In the process, Paschal Donohoe invented the Mannequin Challenge while celebrating a narrow election victory in Dublin. And Alan Kelly showed the entire country his sex face as he took the last seat in Tipp, displaying empathy for his fallen colleagues by screaming like he was at a Guns N’ Roses gig.
The only actual recovery was for Fianna Fail, up 23 seats on 2011, but to be fair they were so very humble about it, like when Conor Lenihan grinned “We’re baaaack”.
The story of the election, though, was the success of Independent candidates, led by Shane Ross’s Sunday Independent Alliance.
Or should that be Shane Fein? The people had spoken, but we had no idea what they were saying as many of them were speaking in thick Kerry accents.
Enda became acting Taoiseach, after being labelled a “political corpse” by his soon to be partner in power Ross. The country settled into a holiday from politics and the President got wreath rash while marking the centenary of the Easter Rising.
Despite some dodgy TV dramas, rows over chocolate bars and celebrating it a month too early, it turned out to be the best and proudest moment of the year for the entire country.
Then came Brexit. Middle England was leaving Europe quicker than its football team. The vote was close, 52-48, which was also Nigel Farage’s blood alcohol level the morning after the count.
The calamity-shambles wasn’t over yet. With Boris Johnson favourite to become PM, Michael Gove shafted him and then he pulled out, some old goat said something horrible about women who don’t have children and Theresa May became Margaret Thatcher in kitten heels.
If the London Olympics was Britain giving the world a hug, Brexit was its kick in the hiney. As Bill Bailey put it, every time May smiles, an angel dies.
It was a great moment for anyone who bet on the Leave side remaining.
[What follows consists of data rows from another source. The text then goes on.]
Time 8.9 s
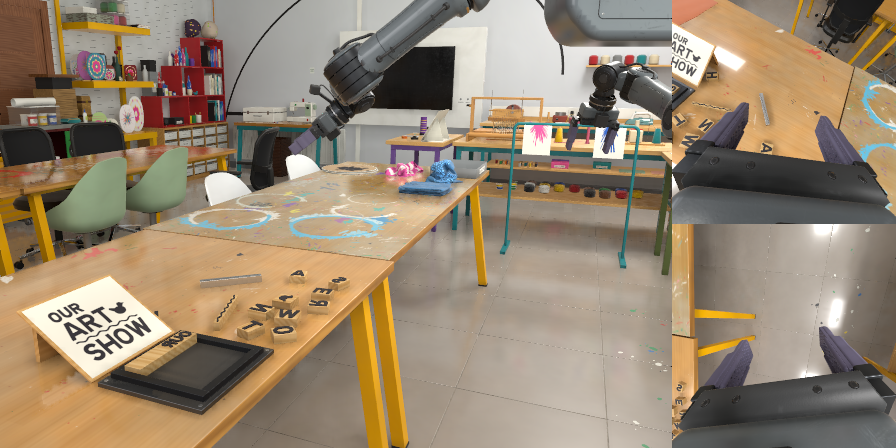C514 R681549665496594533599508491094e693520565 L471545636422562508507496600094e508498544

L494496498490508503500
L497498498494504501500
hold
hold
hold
Sadly, though, the Sterling slump meant their winnings were only worth half a farthing.
Best headlines were ‘Brexit Wounds’ and ‘Rue Britannia’ and there was a fantastic meme showing Thomas the Tank Engine being bricked into the Channel Tunnel.
And Scotland said it might need another indepen- dence referendum or else it’d end up like a Third World country. Which was being overly optimistic.
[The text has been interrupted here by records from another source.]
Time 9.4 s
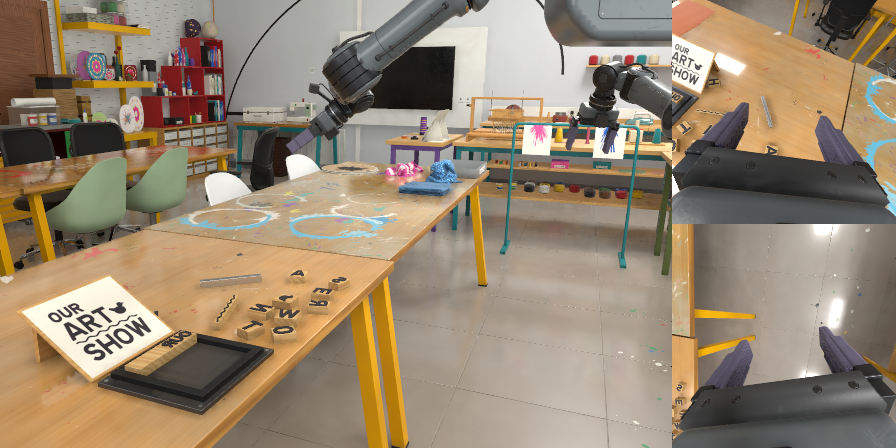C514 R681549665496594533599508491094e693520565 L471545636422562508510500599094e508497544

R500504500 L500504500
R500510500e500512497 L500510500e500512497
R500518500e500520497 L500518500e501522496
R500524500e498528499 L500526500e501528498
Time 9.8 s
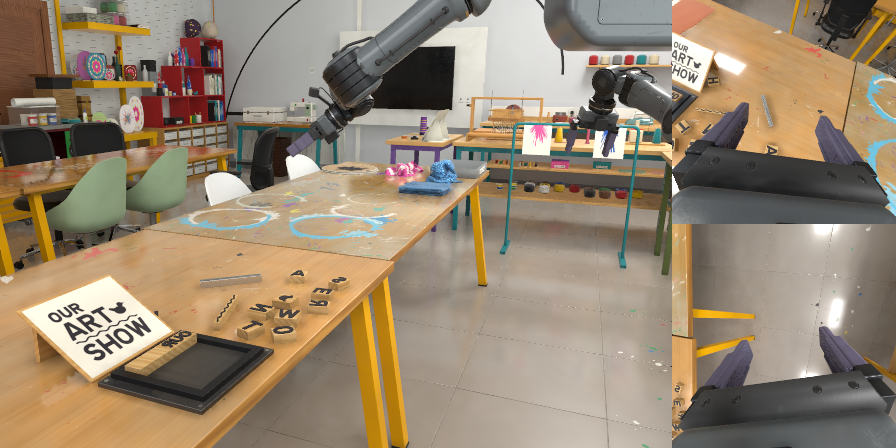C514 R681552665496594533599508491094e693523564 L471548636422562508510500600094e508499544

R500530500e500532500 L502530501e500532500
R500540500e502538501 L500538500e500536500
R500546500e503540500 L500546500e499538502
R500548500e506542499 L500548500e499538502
Brexit is a major fear for the Irish economy and the peace process — but it may have rescued Kenny, who is no longer seen as our biggest problem.
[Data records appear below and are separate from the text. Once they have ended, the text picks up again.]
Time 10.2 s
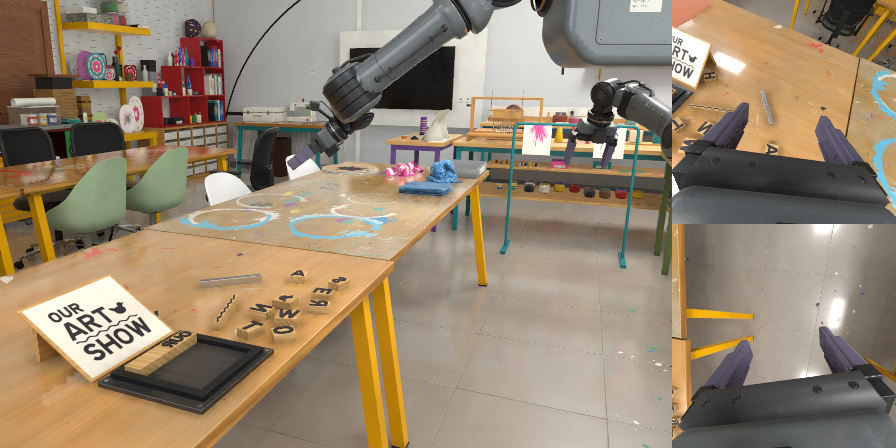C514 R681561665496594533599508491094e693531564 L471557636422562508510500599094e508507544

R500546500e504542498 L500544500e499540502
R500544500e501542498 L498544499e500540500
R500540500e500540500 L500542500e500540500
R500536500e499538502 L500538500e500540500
The summer gave no respite to a troubled atmosphere when Ireland’s Olympic Games collapsed into a ticketing farce.
Given our history of emigration, it was no wonder our only success was in rowing and sailing — just two of the best ways to get off the island to a better future.
Like most Irish people we send abroad, some did well for themselves in Rio, and some ended up in jail. We came home with three silver medals. The closest we came to seeing bronze was Pat Hickey in a bathrobe.
The autumn was dominated by the second shell shock of this most hectic news year when a certain Busy Fingers McOrangeface grabbed America by the polling place. Bigly.
He’s going to make America great again, even if he has to burn it to the ground.
The Budget proved to be more fudgey than the Great British Bake Off but it did make a household name of Fiscal Donohoe.
The year stuttered to a close for the go-slow 32nd Dail, with such important bills debated as prolonging hedge cutting season by a month, er . . . recognising Irish sign language for the deaf, medicinal ganja and putting curtains over alcohol in small shops.
Kenny’s satisfaction rating has surged so much he’s now as popular as he was in the pre-Irish Water days.
Difficulties for Mary Mitchell O’Connor, Ross and Adams have turned Enda into the Dulux Taoiseach. His colour can weather any storm and still that distinct shade of Cidona auburn hasn’t faded.
All the attention was focused on who might succeed him, but Simon Coveney and Leo Varadkar are as far away as ever.
Simon ends a patchy year with a significant success on his rental bill, while Leo completes 2016 by DJing on late night radio.
So 2017 looks certain to be dominated by Irish Water, abortion, Donald Trump and Brexit.
A bit like ‘New Politics’, the new year is shaping up to look a lot like the old one.